Residents can now view the criminal activity in their communities online, free of charge. Visit the “RAIDS ONLINE CRIME MAPPING” link under “COMMUNITY-ORIENTED POLICING” tab to begin analyzing. Residents are reminded that only incidents reported to SWRPD are mapped using this service.

This from the local paper:

The information is available on the crime map at www.raidsonline.com or at www.swrpd.us using the community-oriented police link. 

The second link from the paper (to another blog post) has this link to the map. Is there a legal reason you have to search so hard to actually see the map?

- Post Gazette

A new system has been developed that can estimate the scale of crustal movement within minutes after a big earthquake, much faster than the system widely used now that takes more than five hours to do so, government officials and academics said Friday.

The Geospatial Information Authority of Japan and Tohoku University began testing the new system using the satellite-aided global positioning system Friday, aiming to start full operation in fiscal 2013.

- Mainichi

Vanderburgh County, Indiana thinks it has a first:

It['s] called "VC Election Office," and it allows voters to see locations and estimated wait times in real time.

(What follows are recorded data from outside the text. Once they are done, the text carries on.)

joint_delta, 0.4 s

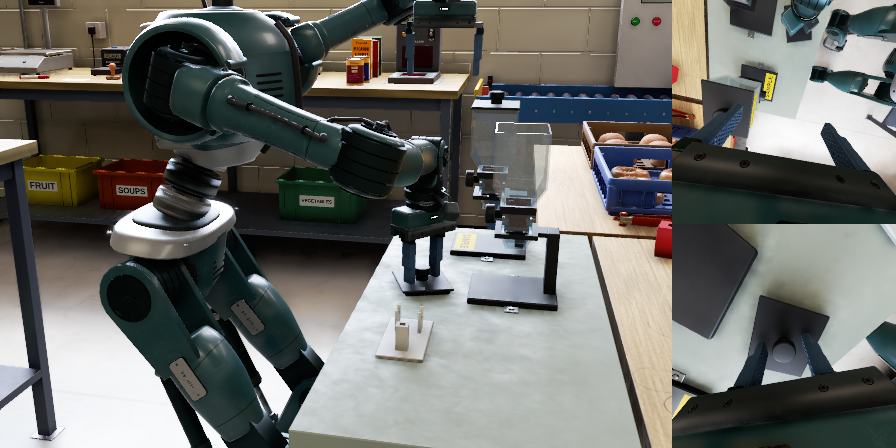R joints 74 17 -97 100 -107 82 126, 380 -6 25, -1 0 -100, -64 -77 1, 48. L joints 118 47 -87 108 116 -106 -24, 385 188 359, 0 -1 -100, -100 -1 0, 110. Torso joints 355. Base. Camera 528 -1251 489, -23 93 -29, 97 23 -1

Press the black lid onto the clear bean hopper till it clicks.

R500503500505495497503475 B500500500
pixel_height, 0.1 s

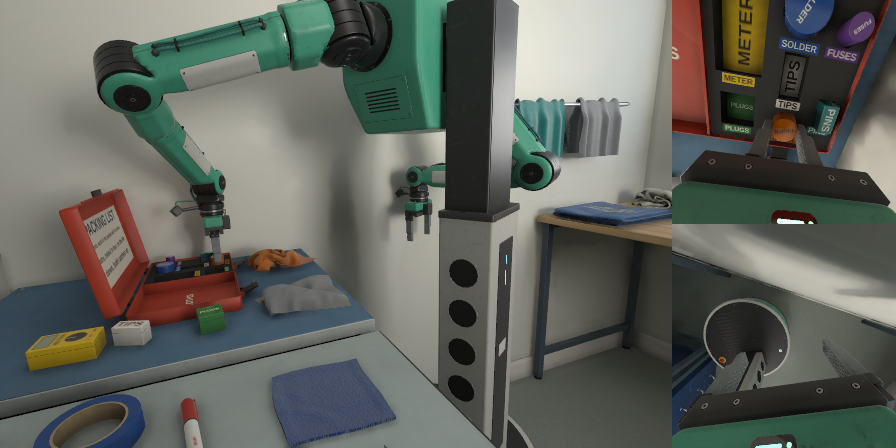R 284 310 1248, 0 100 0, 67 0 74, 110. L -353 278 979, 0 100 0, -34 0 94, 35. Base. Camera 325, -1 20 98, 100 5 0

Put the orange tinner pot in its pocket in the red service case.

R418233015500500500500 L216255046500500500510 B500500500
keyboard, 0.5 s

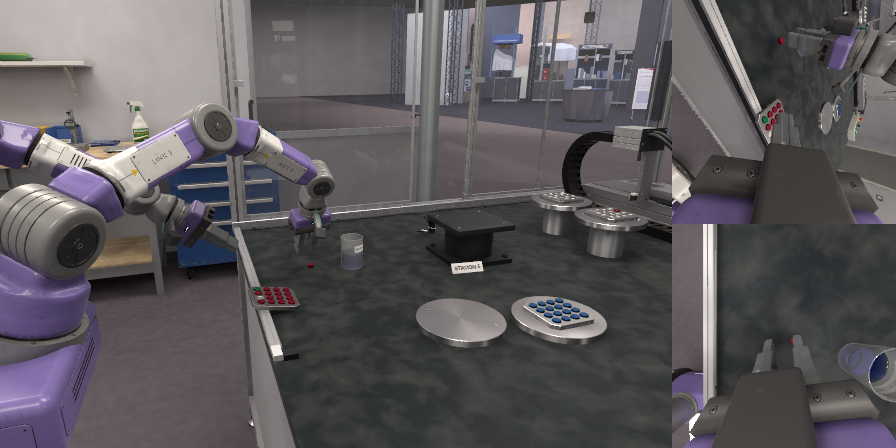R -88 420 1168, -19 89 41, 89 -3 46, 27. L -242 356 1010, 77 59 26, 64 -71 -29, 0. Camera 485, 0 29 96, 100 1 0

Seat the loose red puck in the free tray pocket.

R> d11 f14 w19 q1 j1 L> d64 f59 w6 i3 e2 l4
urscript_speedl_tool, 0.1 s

The free application, available on Apple- or Android-based devices, was created by Mark Rolley Consulting, Inc., the company the city and county contracts with for several information technology services.

Kirk said, "We are the first county — period — to have this kind of an application." Matt Arvay, the city's chief information officer, said that's based on research by the leading geographic information systems (GIS) software company, ESRI.

Does anyone else know of such as app? I wonder how they estimate wait time and submit it to the app?